Fixed all conflicts then used git push to update the changes in the busco_rebase remote branch:

Enumerating objects: 464, done.
Counting objects: 100% (464/464), done.
Delta compression using up to 4 threads
Compressing objects: 100% (382/382), done.
Writing objects: 100% (437/437), 45.75 KiB | 1.48 MiB/s, done.
Total 437 (delta 204), reused 1 (delta 0)
remote: Resolving deltas: 100% (204/204), completed with 10 local objects.
To https://github.com/sanger-tol/blobtoolkit.git
   ccccdd6..de9facd  busco_rebase -> busco_rebase
muffato commented 1 year ago

At the first glance, the rebase looks mostly OK. But why did you then merge busco_ar34 in it ? The whole point is to have a single, clean, branch, with all the commits and no merge in it.

But more importantly, the busco_rebase branch doesn't pass the nextflow run CI. Even locally, the test profile doesn't start with its default parameters. Can you fix it ?

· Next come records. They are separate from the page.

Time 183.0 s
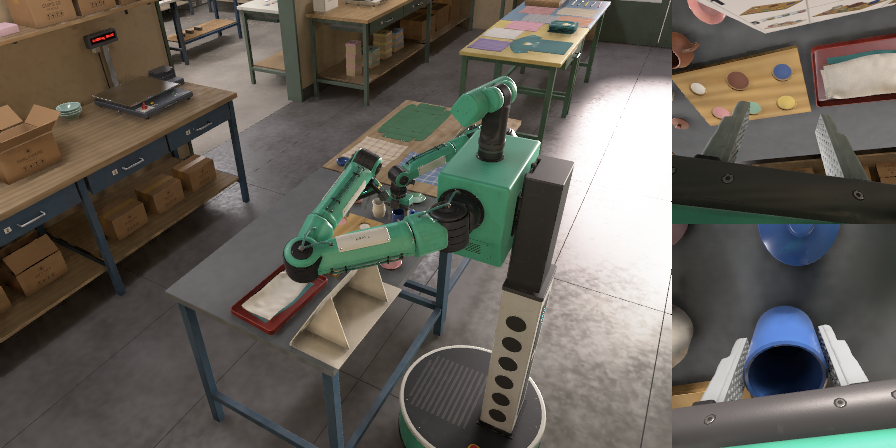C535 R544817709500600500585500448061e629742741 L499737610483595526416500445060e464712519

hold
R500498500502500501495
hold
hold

Note: you rebased on top of fix_dev, which doesn't pass the linting CI. I could perhaps fix the latter and merge #35 first ? Then you'd have to rebase on top of the new dev.

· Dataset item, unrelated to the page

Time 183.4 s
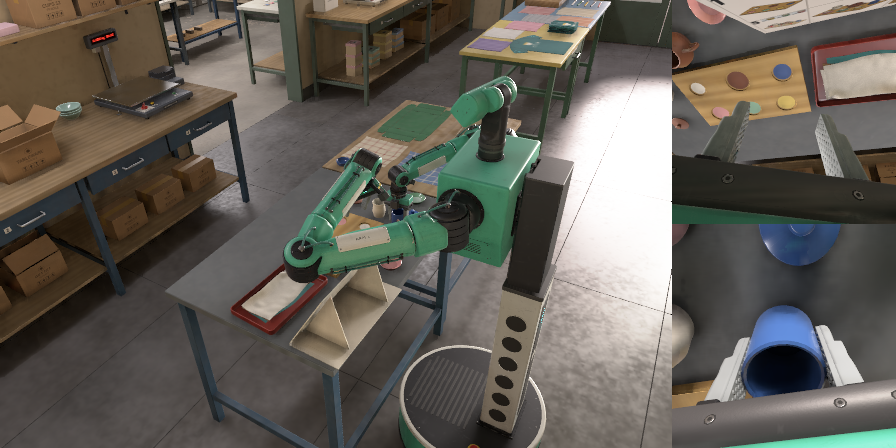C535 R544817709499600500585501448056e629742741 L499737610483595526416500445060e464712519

alxndrdiaz commented 1 year ago

At the first glance, the rebase looks mostly OK. But why did you then merge busco_ar34 in it ? The whole point is to have a single, clean, branch, with all the commits and no merge in it.

But more importantly, the busco_rebase branch doesn't pass the nextflow run CI. Even locally, the test profile doesn't start with its default parameters. Can you fix it ?

Note: you rebased on top of fix_dev, which doesn't pass the linting CI. I could perhaps fix the latter and merge #35 first ? Then you'd have to rebase on top of the new dev.

muffato commented 1 year ago

Like Priyanka said, ignore Zaynab's for now, and just rebase your own changes onto dev. The key is that nextflow run . -profile test,singularity without any other command-line arguments must still run without any problem on your branch. That'll be the first condition for merging the new branch.

alxndrdiaz commented 1 year ago

Like Priyanka said, ignore Zaynab's for now, and just rebase your own changes onto dev. The key is that nextflow run . -profile test,singularity without any other command-line arguments must still run without any problem on your branch. That'll be the first condition for merging the new branch.

I will close this PR and will open a new one with the rebased branch.